Plato's Republic in My Little Pony

It is understandable that the less bronified among you may think that My Little Pony: Friendship Is Magic is just a children's cartoon with a somewhat eccentric fan base. But this image has no more reality than a shadow projected on a wall. In truth, My Little Pony is a sophisticated exploration of human society and experience. Starswill the Goateed argues that the cartoon is an explanation of the philosopher Plato's seminal work The Republic.

In Kallipolis, Plato's ideal society depicted in The Republic, people are divided into different classes that provide for a specialization of labor. Starswill describes at length how the three major types of ponies (Earth ponies, unicorns and pegasi) exhibit these classes. The unicorns are, from a modern and especially Marxist reading, Plato's Guardians:

The greatest challenge with connecting the pony sub-species with Kallipolis’s three classes comes with the Unicorns. Twilight Sparkle, a Unicorn, is clearly undergoing training and education akin to that of one of Kallipolis’s Guardians in training; like a Guardian, she lives in a publically owned building that was temporarily given to her, the Ponyville Library. However, as far as has been revealed, she is alone in her training for future leadership. Equestria has two heads of state, and they are of the few living members of the mysterious Alicorn race. Other Unicorns, like Fancy Pants, occupy positions of importance in society, but they hold private property and receive no special treatment from Celestia.

While much of Republic is timeless, certain parts describe a social order that only existed in Classical Greece. There will always be under Plato’s system a producer class, a civil servant and military class, and a ruling class, but the specifics change with the times. On Earth, the industrial revolution allowed labor power to be collected into a small area; this made it far easier for businessmen to control the production of goods. A factory owning class, termed the bourgeoisie by Karl Marx, acquired much wealth and soon became the dominant social class. The limited presence of machines seen in the show, like the Super Speedy Cider Squeezy, suggests that Equestria is beginning a period of industrialization.

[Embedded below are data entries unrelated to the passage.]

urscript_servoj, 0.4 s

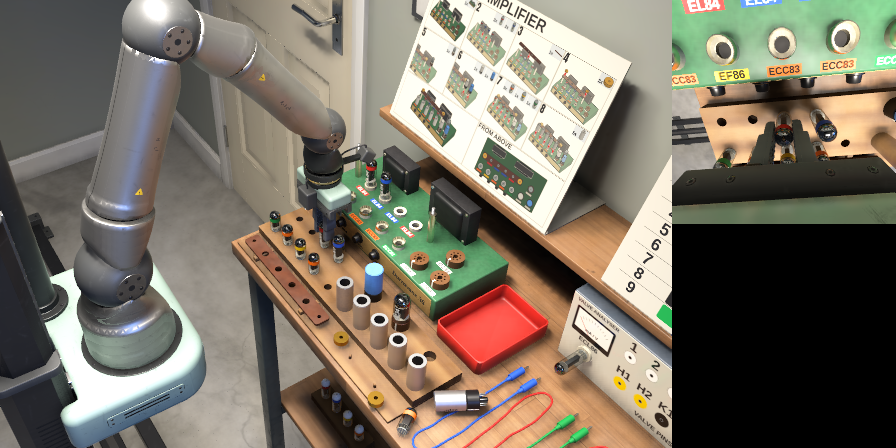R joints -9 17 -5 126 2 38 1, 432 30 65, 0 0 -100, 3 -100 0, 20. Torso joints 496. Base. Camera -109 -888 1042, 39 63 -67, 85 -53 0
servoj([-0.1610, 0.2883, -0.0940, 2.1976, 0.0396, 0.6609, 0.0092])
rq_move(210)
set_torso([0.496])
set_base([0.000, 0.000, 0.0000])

The Unicorns of My Little Pony hold most of their power through business, acting as the Equestrian bourgeoisie. Only Unicorns can run newly invented magical machinery. A few, like Flim and Flam, try to industrialize agriculture with their more efficient methods of production. The combined cultural and economic elite in Canterlot high society mirror the bourgeois elite of the 19th century. In this way, Unicorns are rulers, but in a more modern sense.

Link | Images: The Hub, Marie-Lan Nguyen


Very interesting, but incomplete in that it really only addresses four of the Mane 6, simply ignoring the two who don't fit his model. Functionally, Rarity's role in Equestrian society seems not that different from Applejack's or Pinkie Pie's -- she's more a producer than a ruler. I think you'd have to push his Marxist model pretty far to include her in the bourgeoisie and not the others. And where in Celestia's name is Fluttershy? Rainbow Dash certainly bears out his analogy between pegasi and Plato's Auxiliaries, but he doesn't even mention her polar opposite Fluttershy. Discrepancies can exist, but with only six characters to address, they need to be accounted for. Fun though!